W tym roku alumni roku propedeutycznego zdecydowali, że prezent trafi do personelu Wojewódzkiego Szpitala Dziecięcego w Olsztynie, na oddział onkologii i hematologii dziecięcej. - Jesteśmy szczęśliwi, że możemy sprawić komuś radość - mówi kl. Jakub. - Warto pamiętać o tych, którzy pomagają. Często są oni jakby w ukryciu. Pamięta się o chorych, a o personelu już nie - dodaje.
- Cieszę się, że my dostrzegamy tych ludzi, bo ich poświęcenie i trud jest potrzebny. Oni są aniołami. Są, troszczą się, ale czy o nich pamiętamy i dbamy? My staramy się właśnie o takich osobach pamiętać - zauważa kl. Norbert.
Olsztyn. Wojewódzki Szpital Dziecięcy - Boża Ekipa WSD "Hosianum"
- To piękny gest - podsumowuje krótko dyrektor placówki Krystyna Piskorz-Ogórek. - Cieszymy się, że klerycy pomyśleli o tych, którzy w wieczór wigilijny będą pracować na dyżurach. Dzieci otrzymują wiele prezentów. Dbamy o to, aby w święta dzieci miały moc niespodzianek.
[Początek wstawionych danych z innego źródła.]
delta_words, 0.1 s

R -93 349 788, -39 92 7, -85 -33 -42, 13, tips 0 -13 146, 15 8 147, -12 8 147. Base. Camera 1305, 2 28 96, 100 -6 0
Dla nas dyżur jest tak oczywisty, że nie myślimy o tym, że brakuje nas przy świątecznym rodzinnym stole. Fakt, że klerycy o nas pamiętają, jest wzruszający. Łezka się w oku kręci. Pięknie dziękujemy! - wyznaje pani dyrektor.
Kiedy my w wieczór wigilijny zasiądziemy do rodzinnego stołu, personel dyżurny w szpitalu będzie sprawował opiekę nad chorymi dziećmi. - Bez względu na to, jaki to dzień w roku, naszym zadaniem jest pełnienie służby na rzecz naszych małych pacjentów - zauważa Wanda Badowska, ordynator oddziału. - Chemioterapia musi trwać. Są dzieci, które mają powikłania po chemioterapii. Ci mali pacjenci nie mogą wyjść na święta do domów. Oni wymagają intensywnego dozoru. Dlatego na oddziale musi być pełna obsada personelu - wyjaśnia pani ordynator.
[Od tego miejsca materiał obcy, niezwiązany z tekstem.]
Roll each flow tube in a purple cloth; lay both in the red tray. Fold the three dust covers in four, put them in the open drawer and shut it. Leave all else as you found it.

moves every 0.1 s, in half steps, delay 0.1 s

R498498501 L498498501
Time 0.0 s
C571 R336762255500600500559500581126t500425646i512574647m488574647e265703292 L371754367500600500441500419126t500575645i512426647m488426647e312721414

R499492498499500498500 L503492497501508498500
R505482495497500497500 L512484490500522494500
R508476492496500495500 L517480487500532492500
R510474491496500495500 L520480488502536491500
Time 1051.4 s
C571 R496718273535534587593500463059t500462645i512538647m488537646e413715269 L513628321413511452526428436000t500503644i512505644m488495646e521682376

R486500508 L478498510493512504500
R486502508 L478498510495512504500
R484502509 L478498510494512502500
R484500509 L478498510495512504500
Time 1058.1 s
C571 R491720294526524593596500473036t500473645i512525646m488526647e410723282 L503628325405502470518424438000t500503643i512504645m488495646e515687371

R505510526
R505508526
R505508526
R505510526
I każdy, kto tego wieczoru pełni dyżur, czasem ucieka myślami do rodzinnego domu, do bliskich, którzy w tym czasie łamią się opłatkiem, składają sobie życzenia.
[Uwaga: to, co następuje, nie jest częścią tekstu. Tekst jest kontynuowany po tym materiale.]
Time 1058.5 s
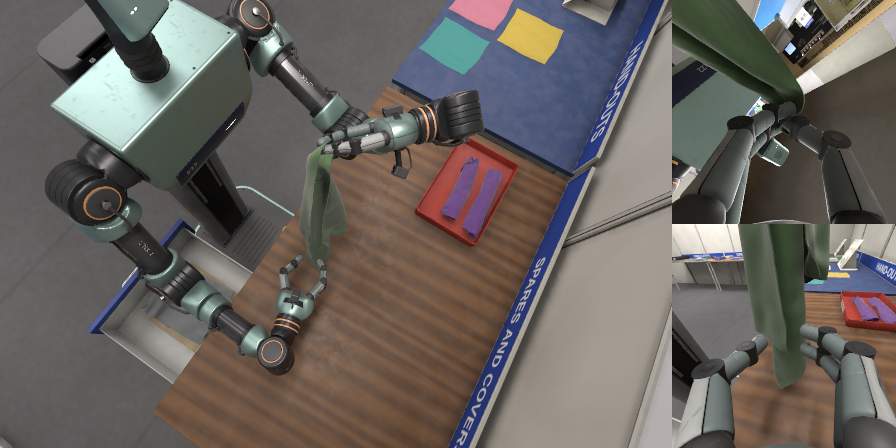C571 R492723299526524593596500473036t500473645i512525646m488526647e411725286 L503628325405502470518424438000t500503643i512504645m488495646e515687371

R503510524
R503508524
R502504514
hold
- Kiedy mamy dyżur, często odwiedzają nas na chwilę najbliżsi. Osoby pracujące starają się spotykać, by podzielić się opłatkiem. W tym roku będzie to wyjątkowy wieczór, a to dzięki prezentowi, który otrzymaliśmy - uśmiecha się doktor Badowska.
- Jesteśmy wzruszeni faktem, że ktoś i o nas pomyślał - dodaje. - Powiem dyżurnym, żeby już nie płakali, że mają w Wigilię dyżur. W tym roku otrzymali piękny symbol pamięci i wdzięczności za ich poświęcenie - uśmiecha się pani ordynator.